Requirement: test_start_idx >= train_end_idx + horizon + gap


Runner

run_gates

Aggregate gate results into a validation report.

def run_gates(gates: List[GateResult]) -> ValidationReport

Parameters:

Parameter

Type

Description

gates

List[GateResult]

Pre-computed gate results

Returns: ValidationReport with overall status and summary

Example:

from temporalcv.gates import (
    run_gates,
    gate_signal_verification,
    gate_suspicious_improvement,
)

results = [
    gate_signal_verification(model, X, y, random_state=42),
    gate_suspicious_improvement(model_mae, persistence_mae),
]

report = run_gates(results)

if report.status == "HALT":
    print(report.summary())
    for failure in report.failures:
        print(f"  - {failure.name}: {failure.recommendation}")

Bootstrap Confidence Intervals

Gates that support bootstrap_ci=True provide uncertainty quantification for their metrics using Moving Block Bootstrap (Kunsch 1989). This preserves temporal dependence while computing confidence intervals.

Usage Example

from temporalcv.gates import gate_signal_verification

result = gate_signal_verification(
    model=my_model,
    X=X_train,
    y=y_train,
    bootstrap_ci=True,
    n_bootstrap=200,
    bootstrap_alpha=0.05,  # 95% CI
    random_state=42,
)

# Access CI from details
print(f"MAE: {result.details['mae_real']:.3f}")
print(f"95% CI: [{result.details['ci_lower']:.3f}, {result.details['ci_upper']:.3f}]")
print(f"SE: {result.details['bootstrap_std']:.3f}")

When to Use

  • Reporting results: Provides uncertainty bounds for publication

  • Comparing models: Check if CIs overlap before declaring winner

  • Small samples: When asymptotic inference is unreliable

Block Length Selection

The "auto" setting uses the asymptotically optimal n^(1/3) rule. Override when:

  • Multi-step forecasting: block_length = max(horizon, n^(1/3))

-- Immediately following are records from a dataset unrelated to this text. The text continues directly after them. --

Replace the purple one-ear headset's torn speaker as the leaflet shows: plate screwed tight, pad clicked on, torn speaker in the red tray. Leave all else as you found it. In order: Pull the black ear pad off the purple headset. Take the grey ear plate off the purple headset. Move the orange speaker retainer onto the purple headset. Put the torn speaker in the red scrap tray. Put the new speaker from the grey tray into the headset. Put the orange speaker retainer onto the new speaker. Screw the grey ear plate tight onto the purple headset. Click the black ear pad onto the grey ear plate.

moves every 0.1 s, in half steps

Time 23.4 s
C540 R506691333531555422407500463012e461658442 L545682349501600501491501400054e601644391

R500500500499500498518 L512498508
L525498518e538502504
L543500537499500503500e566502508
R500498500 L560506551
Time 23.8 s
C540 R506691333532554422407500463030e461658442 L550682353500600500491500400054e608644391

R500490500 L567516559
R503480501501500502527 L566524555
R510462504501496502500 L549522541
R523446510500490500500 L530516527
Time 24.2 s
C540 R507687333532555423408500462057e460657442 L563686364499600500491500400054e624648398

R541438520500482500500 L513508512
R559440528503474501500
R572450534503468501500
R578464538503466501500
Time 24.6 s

  • Known autocorrelation structure: Match to decorrelation time


References

[T1] Permutation Testing:

  • Phipson, B. & Smyth, G.K. (2010). “Permutation P-values Should Never Be Zero: Calculating Exact P-values When Permutations Are Randomly Drawn.” Statistical Applications in Genetics and Molecular Biology, 9(1), Article 39. DOI: 10.2202/1544-6115.1585

[T1] Block Bootstrap for Time Series:

  • Künsch, H.R. (1989). “The Jackknife and the Bootstrap for General Stationary Observations.” The Annals of Statistics, 17(3), 1217-1241. DOI: 10.1214/aos/1176347265

[T1] Optimal Block Length Selection:

  • Politis, D.N. & Romano, J.P. (1994). “The Stationary Bootstrap.” Journal of the American Statistical Association, 89(428), 1303-1313.

[T1] Theoretical AR(1) Bounds:

  • MAE of N(0, σ) = σ√(2/π) ≈ 0.798σ: Standard result from order statistics. For AR(1) with innovation variance σ², the 1-step forecast error is σ·ε_t, hence MAE = E[|σ·ε|] = σ·√(2/π) when ε ~ N(0,1).